Dans une interview exclusive accordée ce mercredi 2 juillet à notre rédaction, le Dr Jean Ardouin Esther Louis-Charles, universitaire et cadre du RDNP de l’ancien Président de la République feu Lesly François Manigat, a livré une analyse sans concession de la situation politique, sociale et sécuritaire du pays. Il pointe du doigt la corruption comme l’une des causes profondes de la crise multidimensionnelle que traverse actuellement Haïti.
« La corruption est à la racine de l’effondrement de nos institutions. Elle nourrit l’insécurité, affaiblit l’État et appauvrit la population », déclare-t-il sans langue de bois.
Selon ce professeur à l’Université d’État d’Haïti, les neuf membres du Conseil présidentiel de transition (CPT) ont échoué dans leur mission. « Chacun s’est retranché dans la défense des intérêts partisans, ignorant totalement les préoccupations fondamentales du peuple haïtien », déplore-t-il, ajoutant que « le scandale de corruption est devenu monnaie courante au sein de cette administration, et les premières victimes sont les citoyens ». Il cite comme exemple le dossier de la BNC.
Dr Louis-Charles décrit un tableau sombre : populations déplacées par les gangs, routes nationales bloquées, misère chronique dans les abris de fortune, et un État absent. « Le peuple est délogé, chassé, abandonné. Il vit dans une insalubrité permanente pendant que ceux qui devraient le représenter se battent pour des privilèges », s’indigne-t-il.
Face à cette situation, le firministe plaide pour une refondation politique à travers les nouvelles négociations initiées par la Caricom. « Il faut remplacer les membres du CPT et leur gouvernement par des hommes et des femmes intègres, compétents et patriotes, ayant le sens du bien commun, à l’instar d’Anténor Firmin », propose-t-il.
Interrogé sur l’alliance entre son organisation sociopolitique, le REMEDH, et le dissident du parti Pitit Dessalines Abel Loreston dans le cadre de l’Accord Caribe, il précise : « Nous avons déjà collaboré avec Pasteur Loreston, notamment en soutenant la candidature de Moïse Jean-Charles.
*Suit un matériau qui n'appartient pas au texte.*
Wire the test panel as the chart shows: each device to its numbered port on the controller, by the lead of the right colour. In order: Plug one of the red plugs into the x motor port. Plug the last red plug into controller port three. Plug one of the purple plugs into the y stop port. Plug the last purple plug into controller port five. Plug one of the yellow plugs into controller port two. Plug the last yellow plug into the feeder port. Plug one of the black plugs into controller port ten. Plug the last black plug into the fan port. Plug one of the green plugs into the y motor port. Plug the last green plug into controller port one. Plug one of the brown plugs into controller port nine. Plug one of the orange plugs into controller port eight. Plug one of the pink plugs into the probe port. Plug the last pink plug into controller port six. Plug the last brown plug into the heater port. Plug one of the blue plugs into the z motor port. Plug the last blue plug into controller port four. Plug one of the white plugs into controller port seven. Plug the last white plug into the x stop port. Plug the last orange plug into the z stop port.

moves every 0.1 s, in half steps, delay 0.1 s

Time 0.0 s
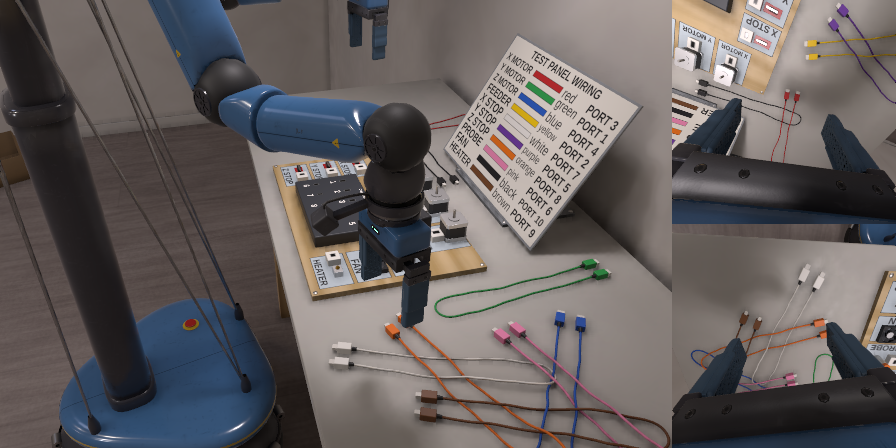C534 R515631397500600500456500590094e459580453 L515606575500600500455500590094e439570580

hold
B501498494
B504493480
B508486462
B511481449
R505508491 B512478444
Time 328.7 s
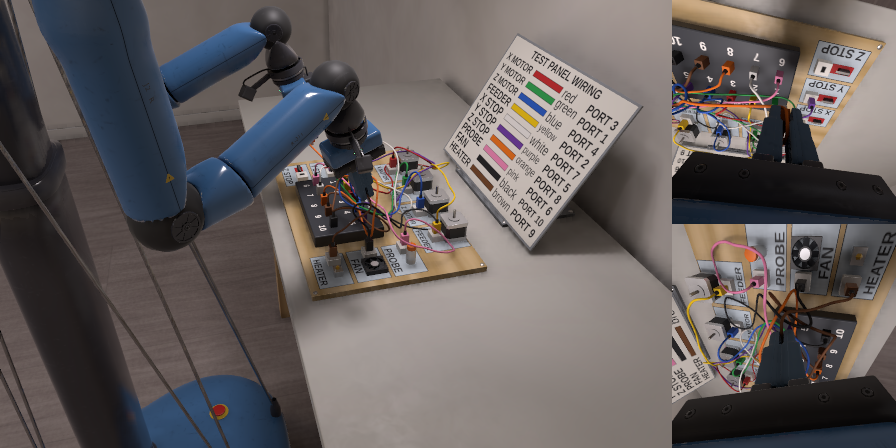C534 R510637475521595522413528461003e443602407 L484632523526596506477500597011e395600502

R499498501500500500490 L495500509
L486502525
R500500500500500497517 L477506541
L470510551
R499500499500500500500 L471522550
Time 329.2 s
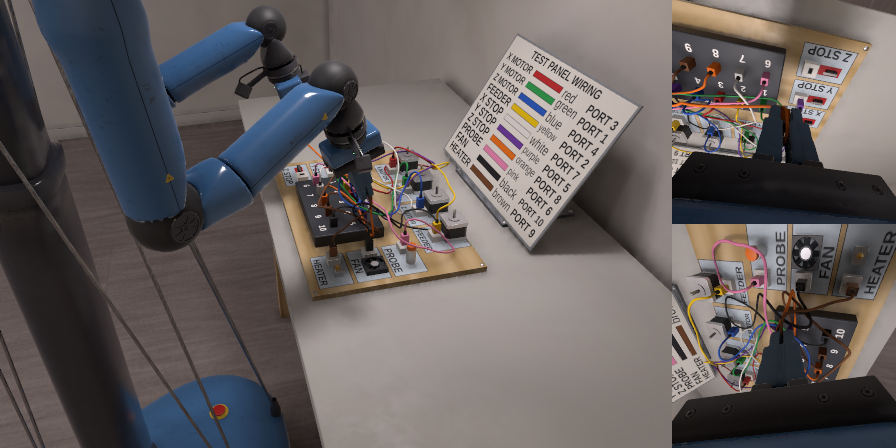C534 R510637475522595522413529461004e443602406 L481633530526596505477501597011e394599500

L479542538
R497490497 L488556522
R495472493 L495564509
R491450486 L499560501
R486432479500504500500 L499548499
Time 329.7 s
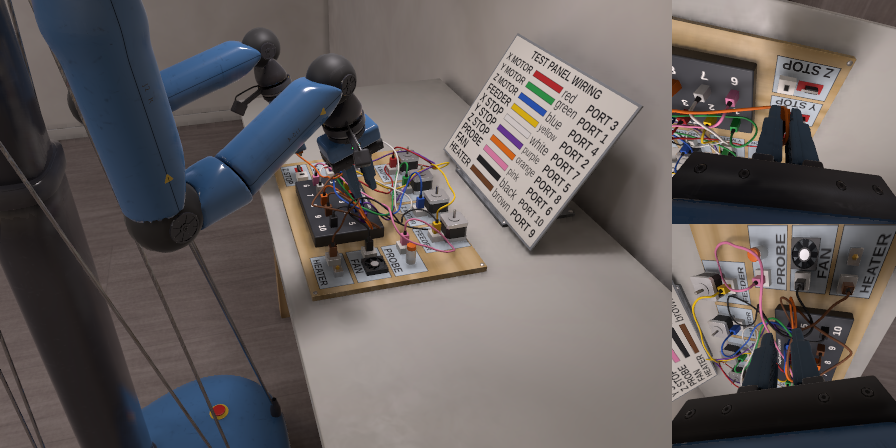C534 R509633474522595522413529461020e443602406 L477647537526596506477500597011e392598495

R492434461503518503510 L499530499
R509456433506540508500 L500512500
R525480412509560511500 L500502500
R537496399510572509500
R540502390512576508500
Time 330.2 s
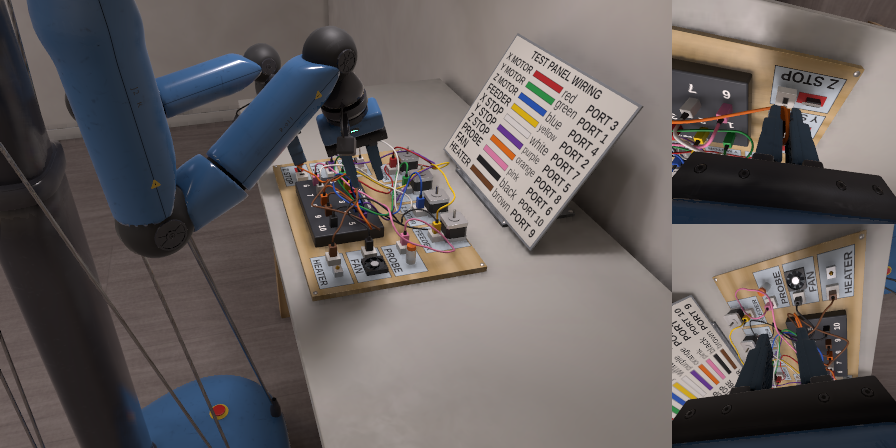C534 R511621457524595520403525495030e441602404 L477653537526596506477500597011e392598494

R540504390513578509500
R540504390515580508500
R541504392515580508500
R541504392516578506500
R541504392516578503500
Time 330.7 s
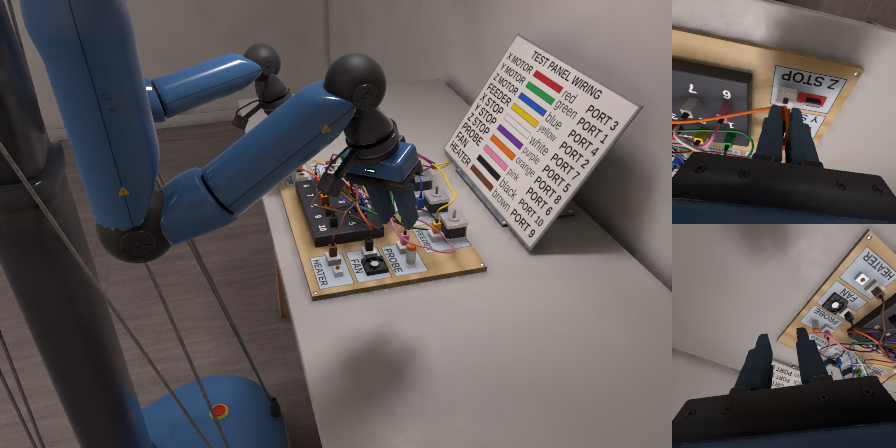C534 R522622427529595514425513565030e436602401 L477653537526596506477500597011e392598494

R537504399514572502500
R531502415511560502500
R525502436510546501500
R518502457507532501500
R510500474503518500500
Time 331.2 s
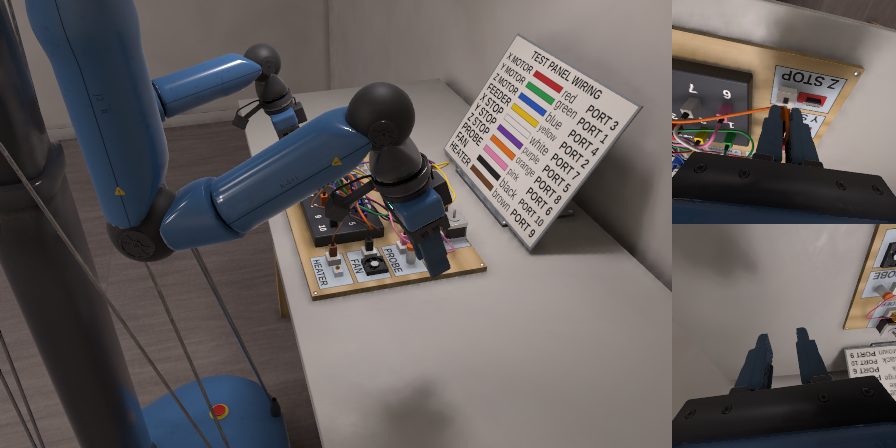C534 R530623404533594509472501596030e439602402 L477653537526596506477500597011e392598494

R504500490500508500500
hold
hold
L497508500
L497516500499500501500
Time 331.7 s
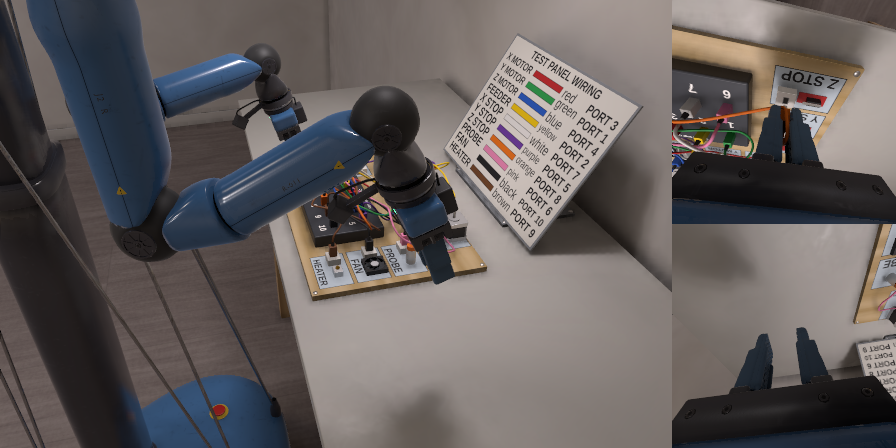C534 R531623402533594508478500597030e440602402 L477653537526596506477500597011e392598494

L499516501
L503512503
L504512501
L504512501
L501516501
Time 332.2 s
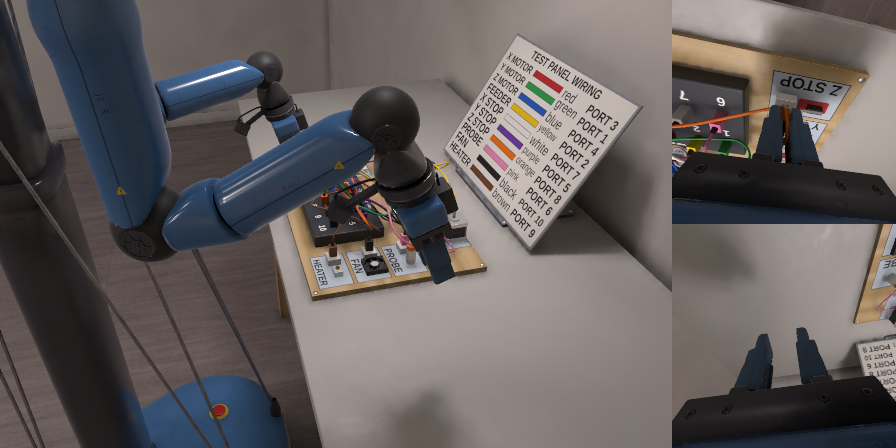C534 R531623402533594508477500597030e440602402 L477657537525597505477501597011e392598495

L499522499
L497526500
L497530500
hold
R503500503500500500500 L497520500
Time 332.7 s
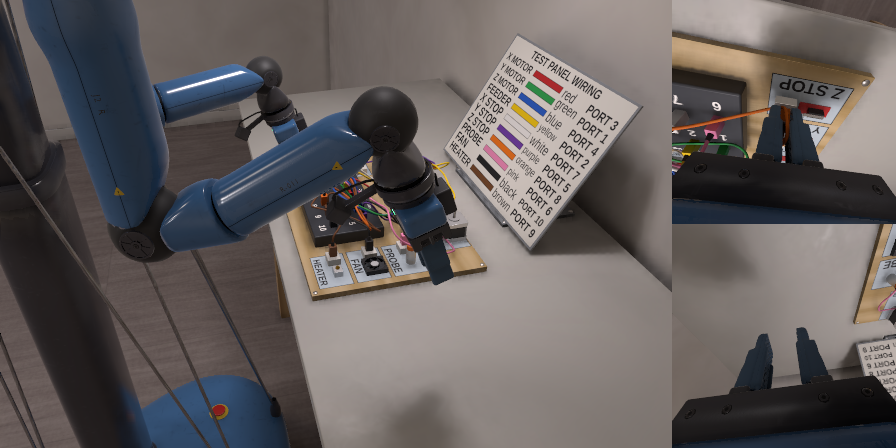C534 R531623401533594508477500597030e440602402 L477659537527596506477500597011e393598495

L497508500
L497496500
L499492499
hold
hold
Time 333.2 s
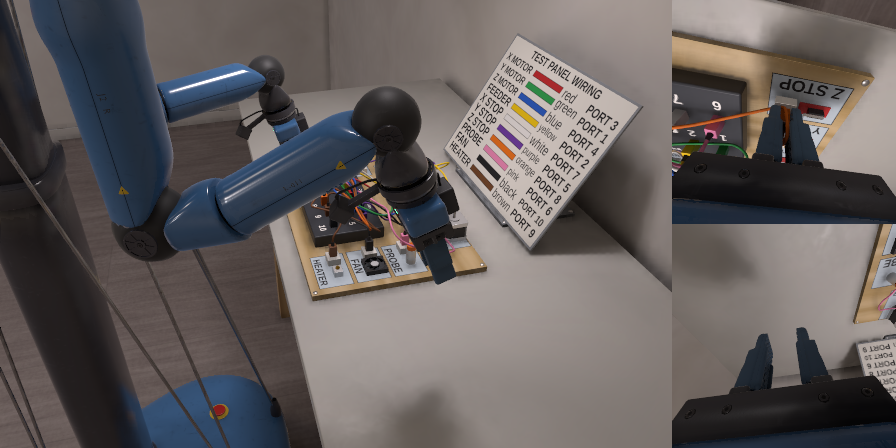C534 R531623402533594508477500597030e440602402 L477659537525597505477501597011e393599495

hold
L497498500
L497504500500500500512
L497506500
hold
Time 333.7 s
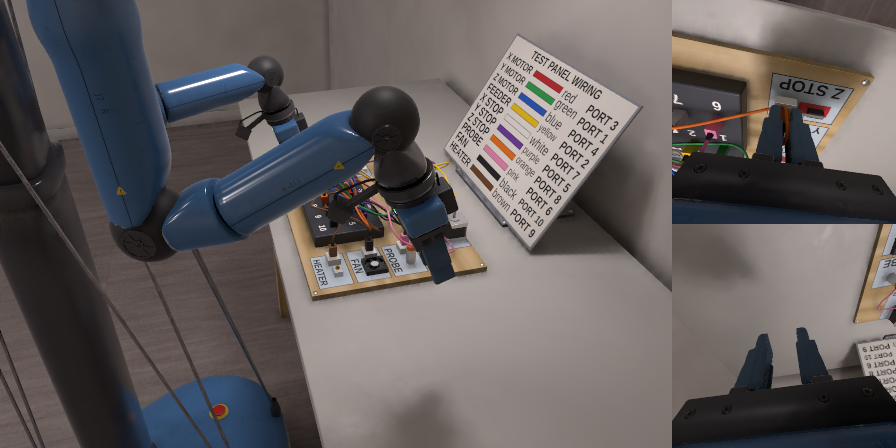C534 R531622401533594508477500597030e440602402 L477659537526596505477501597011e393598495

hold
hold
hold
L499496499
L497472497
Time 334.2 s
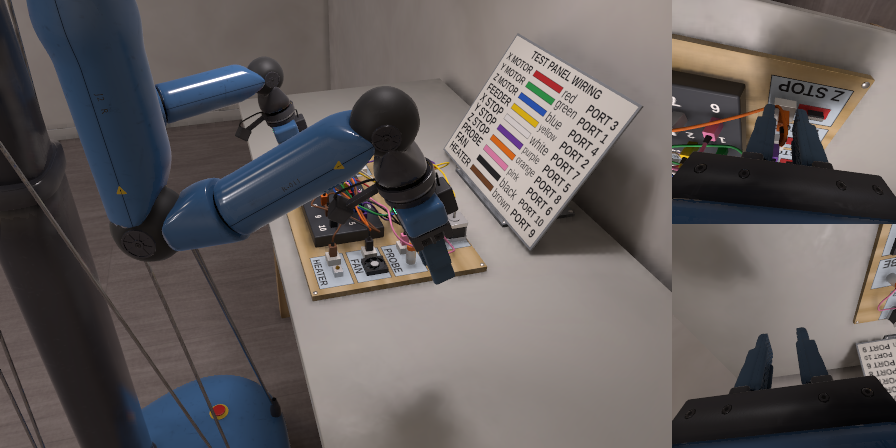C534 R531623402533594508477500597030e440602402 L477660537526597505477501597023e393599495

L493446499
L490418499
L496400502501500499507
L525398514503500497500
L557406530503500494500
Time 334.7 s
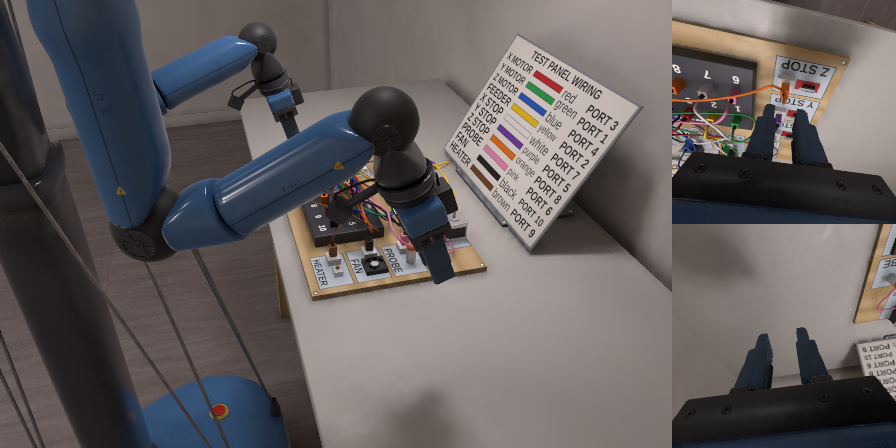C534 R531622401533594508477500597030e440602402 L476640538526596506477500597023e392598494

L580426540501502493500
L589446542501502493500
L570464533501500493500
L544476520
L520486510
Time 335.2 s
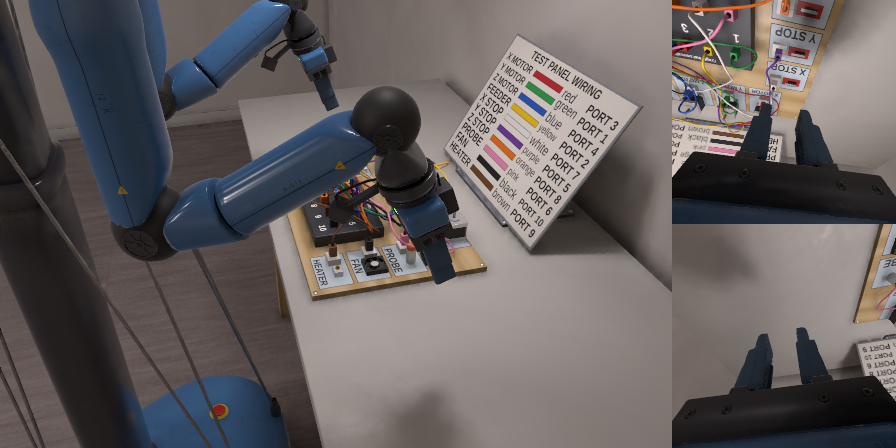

Ce rapprochement ne nous est donc pas étranger. »
Concernant la menace de déportation de plus de 550 000 Haïtiens en vertu de la décision de l’administration Trump de mettre fin au TPS, l’ancien directeur général du MHAVE affirme : « Le président américain a certes le droit de protéger son territoire, mais les Haïtiens ne sont pas des criminels. Ce sont des travailleurs acharnés, des pères et mères de famille courageux. »
Selon lui, cette décision relève d’un « abus d’autorité teinté de discrimination ». Il conclut sur une note d’espoir : « En l’absence de réaction des autorités haïtiennes, il reste à espérer que la justice américaine, encore forte et respectée, triomphe. »
Figure historique de la pensée haïtienne, il est important de rappeler qu’ Anténor Firmin (1850-1911) fut un homme politique, diplomate et intellectuel. Son œuvre majeure, “De l’égalité des races humaines”, a marqué les sciences sociales. Firmin incarne l’idéal d’un leadership éclairé, fondé sur la compétence, l’intégrité et l’amour de la patrie.